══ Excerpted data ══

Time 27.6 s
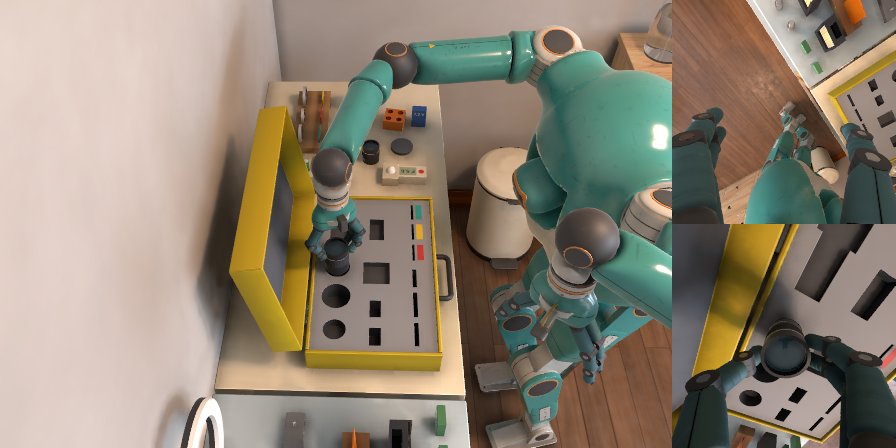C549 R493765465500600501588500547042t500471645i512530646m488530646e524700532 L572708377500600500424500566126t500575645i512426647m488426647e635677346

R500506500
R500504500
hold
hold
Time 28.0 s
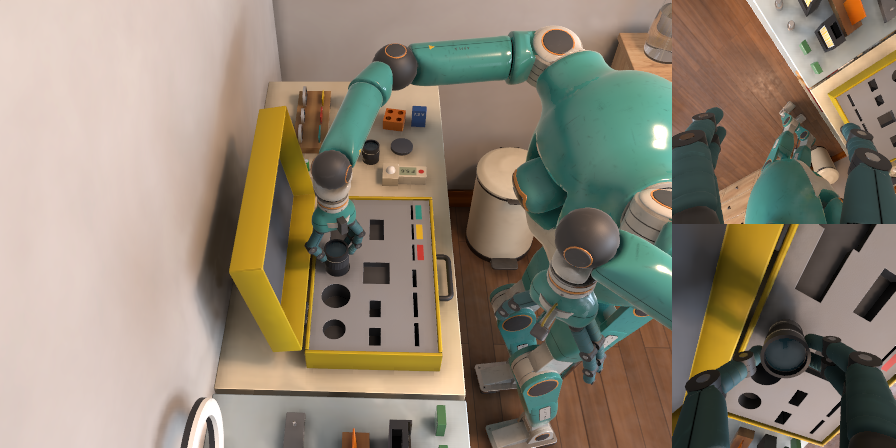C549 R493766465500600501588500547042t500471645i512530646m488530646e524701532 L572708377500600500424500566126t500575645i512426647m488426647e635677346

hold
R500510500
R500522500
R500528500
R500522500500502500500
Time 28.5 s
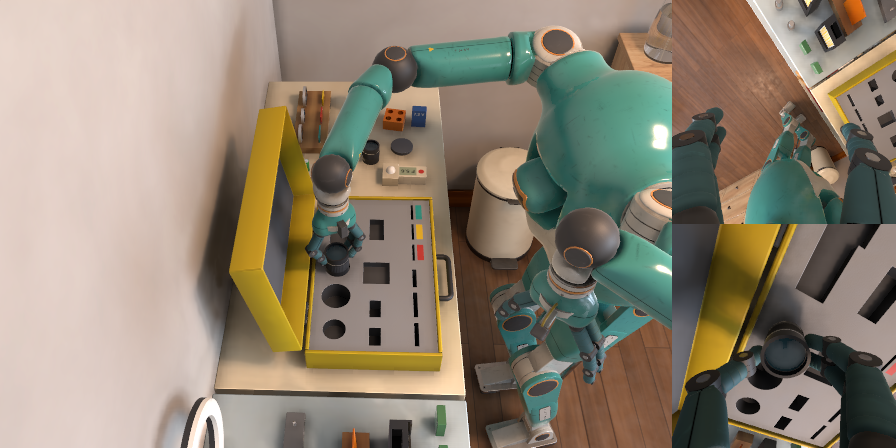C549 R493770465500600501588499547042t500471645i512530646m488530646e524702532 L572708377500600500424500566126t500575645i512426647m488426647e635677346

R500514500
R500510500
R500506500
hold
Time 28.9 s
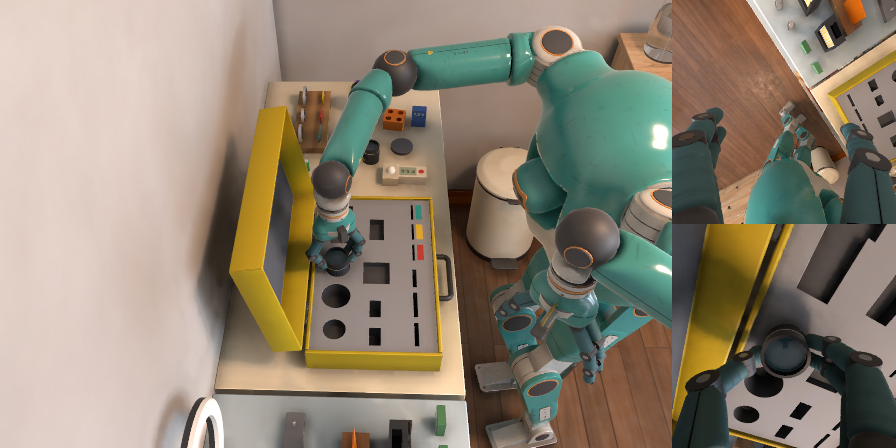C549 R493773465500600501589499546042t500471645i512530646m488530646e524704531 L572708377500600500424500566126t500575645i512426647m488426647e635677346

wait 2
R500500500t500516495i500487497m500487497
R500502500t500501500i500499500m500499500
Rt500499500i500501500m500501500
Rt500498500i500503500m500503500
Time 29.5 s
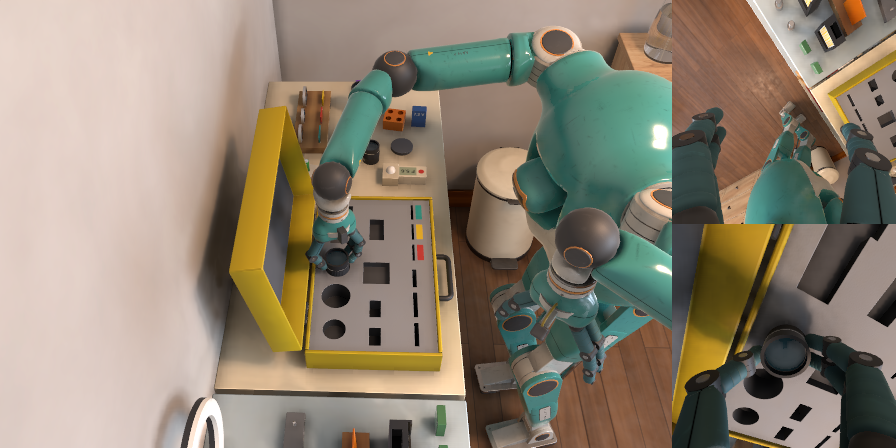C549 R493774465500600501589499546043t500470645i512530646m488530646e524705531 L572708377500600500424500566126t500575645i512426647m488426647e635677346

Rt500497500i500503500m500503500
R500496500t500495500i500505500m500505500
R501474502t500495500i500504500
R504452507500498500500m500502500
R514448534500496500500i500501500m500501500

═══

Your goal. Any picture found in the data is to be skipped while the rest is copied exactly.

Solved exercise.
Time 27.6 s
C549 R493765465500600501588500547042t500471645i512530646m488530646e524700532 L572708377500600500424500566126t500575645i512426647m488426647e635677346

R500506500
R500504500
hold
hold
Time 28.0 s
C549 R493766465500600501588500547042t500471645i512530646m488530646e524701532 L572708377500600500424500566126t500575645i512426647m488426647e635677346

hold
R500510500
R500522500
R500528500
R500522500500502500500
Time 28.5 s
C549 R493770465500600501588499547042t500471645i512530646m488530646e524702532 L572708377500600500424500566126t500575645i512426647m488426647e635677346

R500514500
R500510500
R500506500
hold
Time 28.9 s
C549 R493773465500600501589499546042t500471645i512530646m488530646e524704531 L572708377500600500424500566126t500575645i512426647m488426647e635677346

wait 2
R500500500t500516495i500487497m500487497
R500502500t500501500i500499500m500499500
Rt500499500i500501500m500501500
Rt500498500i500503500m500503500
Time 29.5 s
C549 R493774465500600501589499546043t500470645i512530646m488530646e524705531 L572708377500600500424500566126t500575645i512426647m488426647e635677346

Rt500497500i500503500m500503500
R500496500t500495500i500505500m500505500
R501474502t500495500i500504500
R504452507500498500500m500502500
R514448534500496500500i500501500m500501500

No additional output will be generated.